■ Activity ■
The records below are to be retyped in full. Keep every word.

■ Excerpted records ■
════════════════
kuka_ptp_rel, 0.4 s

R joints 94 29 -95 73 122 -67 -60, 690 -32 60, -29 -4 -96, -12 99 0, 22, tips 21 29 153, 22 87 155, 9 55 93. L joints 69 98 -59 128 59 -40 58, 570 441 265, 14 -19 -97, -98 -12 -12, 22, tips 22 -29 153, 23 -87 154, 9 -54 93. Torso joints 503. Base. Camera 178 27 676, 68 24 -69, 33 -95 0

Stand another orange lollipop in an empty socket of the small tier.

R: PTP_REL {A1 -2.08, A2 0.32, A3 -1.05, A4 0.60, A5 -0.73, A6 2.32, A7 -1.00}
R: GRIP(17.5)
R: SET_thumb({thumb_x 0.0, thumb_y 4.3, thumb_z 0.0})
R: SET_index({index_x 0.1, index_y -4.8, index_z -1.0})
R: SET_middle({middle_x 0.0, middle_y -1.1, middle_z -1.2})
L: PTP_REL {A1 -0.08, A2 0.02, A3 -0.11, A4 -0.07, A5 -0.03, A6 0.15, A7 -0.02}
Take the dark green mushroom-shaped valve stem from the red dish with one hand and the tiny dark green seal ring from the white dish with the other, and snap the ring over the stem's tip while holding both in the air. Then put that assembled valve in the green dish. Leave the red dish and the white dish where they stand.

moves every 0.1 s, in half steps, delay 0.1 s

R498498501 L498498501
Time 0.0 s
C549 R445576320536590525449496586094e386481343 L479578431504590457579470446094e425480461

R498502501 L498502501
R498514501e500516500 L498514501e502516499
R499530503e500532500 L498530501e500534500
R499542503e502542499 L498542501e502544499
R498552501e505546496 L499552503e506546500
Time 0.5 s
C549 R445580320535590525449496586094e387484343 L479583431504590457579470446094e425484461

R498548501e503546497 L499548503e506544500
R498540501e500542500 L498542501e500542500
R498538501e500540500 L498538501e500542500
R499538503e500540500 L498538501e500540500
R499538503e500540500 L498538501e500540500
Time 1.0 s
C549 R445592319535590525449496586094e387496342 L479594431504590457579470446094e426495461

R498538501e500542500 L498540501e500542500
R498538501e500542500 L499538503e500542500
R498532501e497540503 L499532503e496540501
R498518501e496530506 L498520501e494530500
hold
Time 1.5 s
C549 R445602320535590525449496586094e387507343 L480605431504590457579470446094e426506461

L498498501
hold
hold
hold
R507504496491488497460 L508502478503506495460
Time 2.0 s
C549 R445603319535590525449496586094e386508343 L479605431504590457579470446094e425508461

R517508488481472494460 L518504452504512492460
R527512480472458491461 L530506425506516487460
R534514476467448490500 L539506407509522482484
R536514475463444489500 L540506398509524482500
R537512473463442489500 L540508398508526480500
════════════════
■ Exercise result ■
kuka_ptp_rel, 0.4 s

R joints 94 29 -95 73 122 -67 -60, 690 -32 60, -29 -4 -96, -12 99 0, 22, tips 21 29 153, 22 87 155, 9 55 93. L joints 69 98 -59 128 59 -40 58, 570 441 265, 14 -19 -97, -98 -12 -12, 22, tips 22 -29 153, 23 -87 154, 9 -54 93. Torso joints 503. Base. Camera 178 27 676, 68 24 -69, 33 -95 0

Stand another orange lollipop in an empty socket of the small tier.

R: PTP_REL {A1 -2.08, A2 0.32, A3 -1.05, A4 0.60, A5 -0.73, A6 2.32, A7 -1.00}
R: GRIP(17.5)
R: SET_thumb({thumb_x 0.0, thumb_y 4.3, thumb_z 0.0})
R: SET_index({index_x 0.1, index_y -4.8, index_z -1.0})
R: SET_middle({middle_x 0.0, middle_y -1.1, middle_z -1.2})
L: PTP_REL {A1 -0.08, A2 0.02, A3 -0.11, A4 -0.07, A5 -0.03, A6 0.15, A7 -0.02}
Take the dark green mushroom-shaped valve stem from the red dish with one hand and the tiny dark green seal ring from the white dish with the other, and snap the ring over the stem's tip while holding both in the air. Then put that assembled valve in the green dish. Leave the red dish and the white dish where they stand.

moves every 0.1 s, in half steps, delay 0.1 s

R498498501 L498498501
Time 0.0 s
C549 R445576320536590525449496586094e386481343 L479578431504590457579470446094e425480461

R498502501 L498502501
R498514501e500516500 L498514501e502516499
R499530503e500532500 L498530501e500534500
R499542503e502542499 L498542501e502544499
R498552501e505546496 L499552503e506546500
Time 0.5 s
C549 R445580320535590525449496586094e387484343 L479583431504590457579470446094e425484461

R498548501e503546497 L499548503e506544500
R498540501e500542500 L498542501e500542500
R498538501e500540500 L498538501e500542500
R499538503e500540500 L498538501e500540500
R499538503e500540500 L498538501e500540500
Time 1.0 s
C549 R445592319535590525449496586094e387496342 L479594431504590457579470446094e426495461

R498538501e500542500 L498540501e500542500
R498538501e500542500 L499538503e500542500
R498532501e497540503 L499532503e496540501
R498518501e496530506 L498520501e494530500
hold
Time 1.5 s
C549 R445602320535590525449496586094e387507343 L480605431504590457579470446094e426506461

L498498501
hold
hold
hold
R507504496491488497460 L508502478503506495460
Time 2.0 s
C549 R445603319535590525449496586094e386508343 L479605431504590457579470446094e425508461

R517508488481472494460 L518504452504512492460
R527512480472458491461 L530506425506516487460
R534514476467448490500 L539506407509522482484
R536514475463444489500 L540506398509524482500
R537512473463442489500 L540508398508526480500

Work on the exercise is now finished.